Les esprits des montagnes sont visiblement mécontents d’une telle intervention humaine. C’est pourquoi les alpinistes ne restent pas longtemps dans les hautes terres. En plus des esprits anciens, l'armée a été reconstituée au cours des dernières décennies par des touristes et des grimpeurs morts. Il est rare que quelqu’un puisse être secouru ; généralement, ceux qui sont morts dans les montagnes y sont laissés. C'est d'ailleurs pour cette raison que les itinéraires simples sont interdits aux géologues et aux touristes. Après le décès de l'un des mineurs, des noms subsistent. Ainsi, l'un des rochers de Varzob, appelé « Fang », a ensuite été rebaptisé « Natasha », car C'est précisément pour cela que Natalya, grimpeuse très expérimentée, est tombée lors d'une séance d'entraînement de routine. De nombreux autres rochers et crêtes portent également les noms de personnes décédées en tentant de les conquérir.

Moi-même, lors d'une transition d'une semaine de Siyoma à Labijai, à travers le glacier du Col des Quatre, non loin de la Couronne de Siyoma, j'ai souvent senti sur moi le regard de quelqu'un, clairement ni humain ni animal. Cela était particulièrement visible sur le glacier. A une altitude de 4 200 mètres.

Notre groupe touristique de 13 personnes a gravi le glacier, mais au lieu des 3 heures habituelles, l'ascension nous a pris presque toute la journée. C'était comme si quelqu'un nous avait délibérément renversé. Mais les choses les plus terribles ont commencé à se produire lorsque nous sommes descendus du glacier. La nuit, quelqu'un a détruit toutes les tentes. Nous nous sommes réveillés dans des sacs de couchage et un tas de chiffons au lieu de tentes bien tendues. Et on pouvait tout attribuer à des animaux errants, mais il n'y avait pas d'animaux, selon les agents de service.
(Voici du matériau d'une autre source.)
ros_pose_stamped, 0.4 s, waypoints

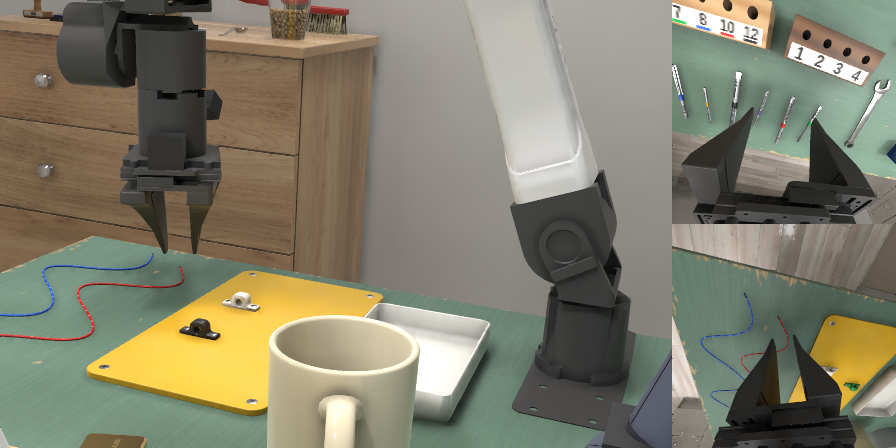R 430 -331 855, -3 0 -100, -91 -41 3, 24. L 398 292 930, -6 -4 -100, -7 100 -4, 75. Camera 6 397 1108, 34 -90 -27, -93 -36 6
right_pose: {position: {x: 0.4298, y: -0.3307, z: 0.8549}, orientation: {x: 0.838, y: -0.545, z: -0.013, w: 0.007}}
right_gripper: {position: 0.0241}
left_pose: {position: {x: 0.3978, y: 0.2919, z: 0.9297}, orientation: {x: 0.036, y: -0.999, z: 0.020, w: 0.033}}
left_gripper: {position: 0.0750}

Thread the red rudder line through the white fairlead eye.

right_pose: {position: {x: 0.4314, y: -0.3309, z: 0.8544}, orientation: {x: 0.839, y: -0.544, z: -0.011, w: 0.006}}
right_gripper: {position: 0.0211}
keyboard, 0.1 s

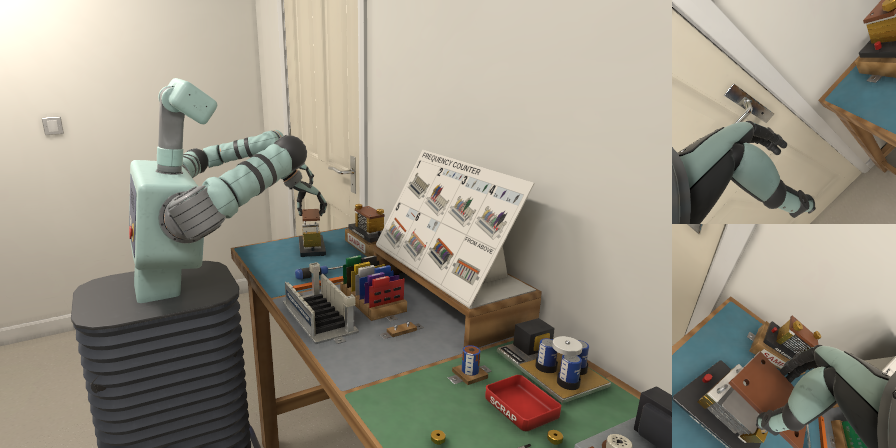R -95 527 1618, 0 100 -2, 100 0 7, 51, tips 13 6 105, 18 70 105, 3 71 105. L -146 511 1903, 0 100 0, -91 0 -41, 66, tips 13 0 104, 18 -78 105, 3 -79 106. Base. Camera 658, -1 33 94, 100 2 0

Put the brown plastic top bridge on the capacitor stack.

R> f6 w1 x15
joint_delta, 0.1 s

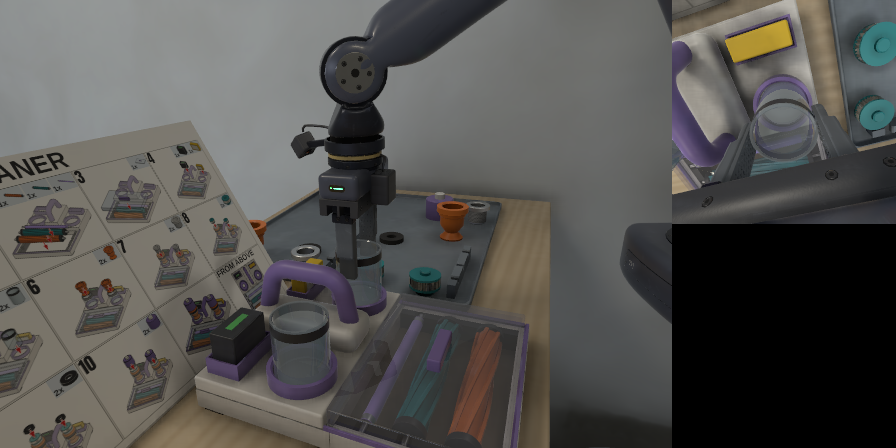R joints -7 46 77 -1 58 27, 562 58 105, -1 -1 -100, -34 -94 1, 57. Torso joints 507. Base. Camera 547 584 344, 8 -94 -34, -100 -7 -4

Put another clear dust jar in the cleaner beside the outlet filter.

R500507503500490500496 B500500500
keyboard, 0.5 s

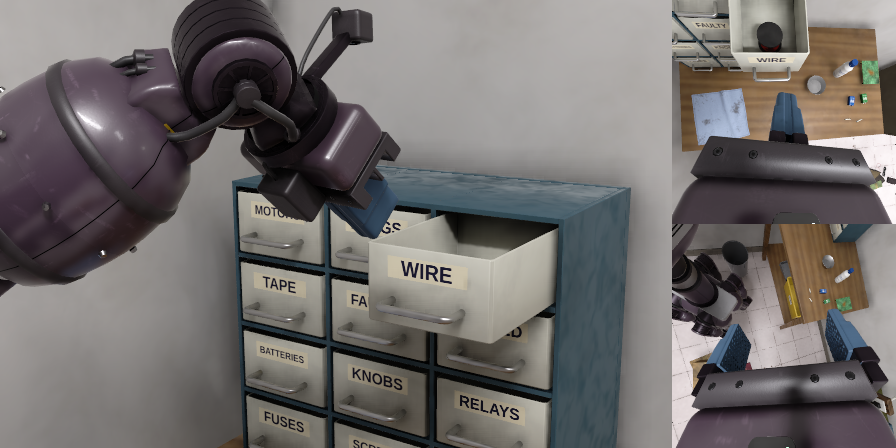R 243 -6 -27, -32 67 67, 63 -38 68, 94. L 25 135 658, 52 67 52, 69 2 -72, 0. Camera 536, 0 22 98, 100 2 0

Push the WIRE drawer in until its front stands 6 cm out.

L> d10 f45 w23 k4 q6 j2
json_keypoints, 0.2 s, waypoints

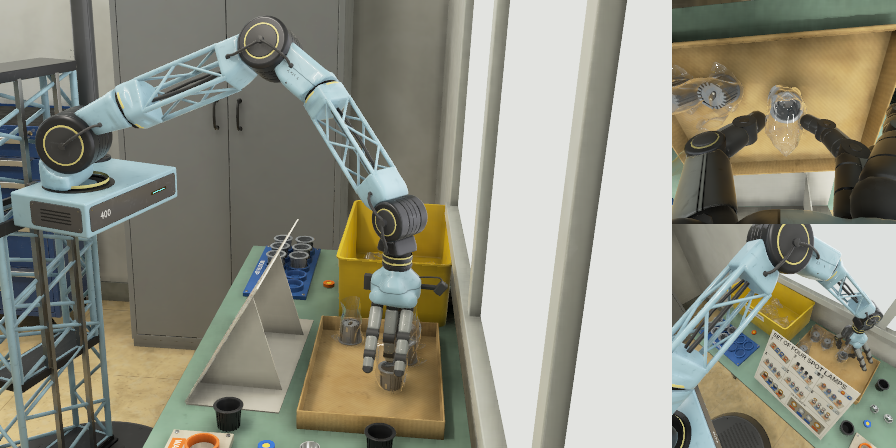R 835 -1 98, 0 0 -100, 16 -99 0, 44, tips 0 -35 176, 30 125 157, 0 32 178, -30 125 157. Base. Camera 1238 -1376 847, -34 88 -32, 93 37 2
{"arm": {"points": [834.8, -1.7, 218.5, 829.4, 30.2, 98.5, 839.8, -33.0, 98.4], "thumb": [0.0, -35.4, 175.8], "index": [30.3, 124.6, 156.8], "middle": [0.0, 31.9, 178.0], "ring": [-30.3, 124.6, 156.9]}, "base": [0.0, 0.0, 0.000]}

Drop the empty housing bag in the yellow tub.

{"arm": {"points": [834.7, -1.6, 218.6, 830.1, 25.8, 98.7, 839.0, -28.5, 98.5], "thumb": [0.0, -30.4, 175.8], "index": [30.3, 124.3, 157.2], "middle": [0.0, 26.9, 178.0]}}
Il n’y avait aucune trace d’animaux, sauf s’il s’agissait d’ours volants. Et chacun de nous avait très envie de voir le lever du soleil le plus vite possible afin de s'éloigner rapidement de ces endroits terribles et effrayants, où nous n'étions clairement pas les bienvenus, malgré les sacs à dos pesant 25-30 kilos sur nos épaules.

Il serait possible de ne pas attacher d'importance propres peurs, attribuez tout cela au mal de l'altitude. Cependant, tous les équipements photo et vidéo sont également tombés en panne. Il est vrai que cela a commencé à fonctionner correctement plus tard, déjà lorsque nous sommes descendus au camp. Il ne nous reste donc plus qu'à retenir le tournage devant le glacier.